For about six years science paid almost no attention to his discovery. But then a new element was discovered, gallium, the properties of which perfectly matched those predicted by Mendeleyev. Yet the density reported by its discoverer differed from Mendeleyev’s prediction. Mendeleyev was unperturbed: “Call it whatever you want, even japonium,” he retorted (the element had been named by its patriotic French discoverer), “but the density has not been correctly determined.” Again, he was later proved right. When, subsequently, new elements were discovered, their properties always turned out to be just as Dmitry Ivanovich had predicted.

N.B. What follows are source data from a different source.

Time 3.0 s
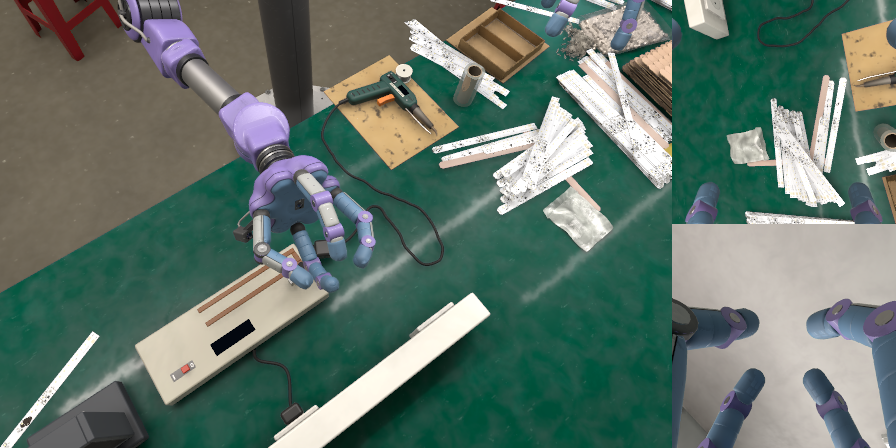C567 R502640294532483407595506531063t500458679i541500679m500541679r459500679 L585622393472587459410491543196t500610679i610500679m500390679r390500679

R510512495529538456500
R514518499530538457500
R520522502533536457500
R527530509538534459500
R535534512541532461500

Before long the periodic table took on a life of its own. It attracted an army of devotees and many who wanted to improve on it. There are now almost seven hundred versions of the table: round ones, triangular ones, spiral shaped ones, and even three dimensional cylinders, stacks, and platforms – people “dreamed up” all sorts of designs. In some cases, people from other fields even created parodies of the table. Pharmacologists arranged drugs in an analogous manner and also found some patterns. In the field of nutrition, various foods were similarly systematized. Odd as it may seem, one nutritional table even included arsenic, since it was once standard fare for guests one never wanted to invite back.

The American scientist Glenn Seaborg had a favorite tie that featured the periodic table. He was so bothered by the blank squares that he discovered ten elements to fill them in. The 106th element was named in his honor: seaborgium.

This is an honor Mendeleyev never got to enjoy. Of course there is, by now, a mendelevium, but it was named long after the great chemist’s death. It’s a fitting name, someone remarked, since “it’s an unstable element.”

It is true that, with age, Dmitry Ivanovich turned a bit irascible. There were frequent run-ins with colleagues and slammings of doors. He also smoked a lot. “You’re going to die anyway, whether you smoke or not,” he said. “Better to smoke.”

To this day, Mendeleyev’s periodic table continues to be filled in.

The first Nobel Prize in chemistry was awarded more than five years before Mendeleyev’s death, yet he never received one. This injustice may bother some, but Dmitry Ivanovich could not have cared less about awards and titles.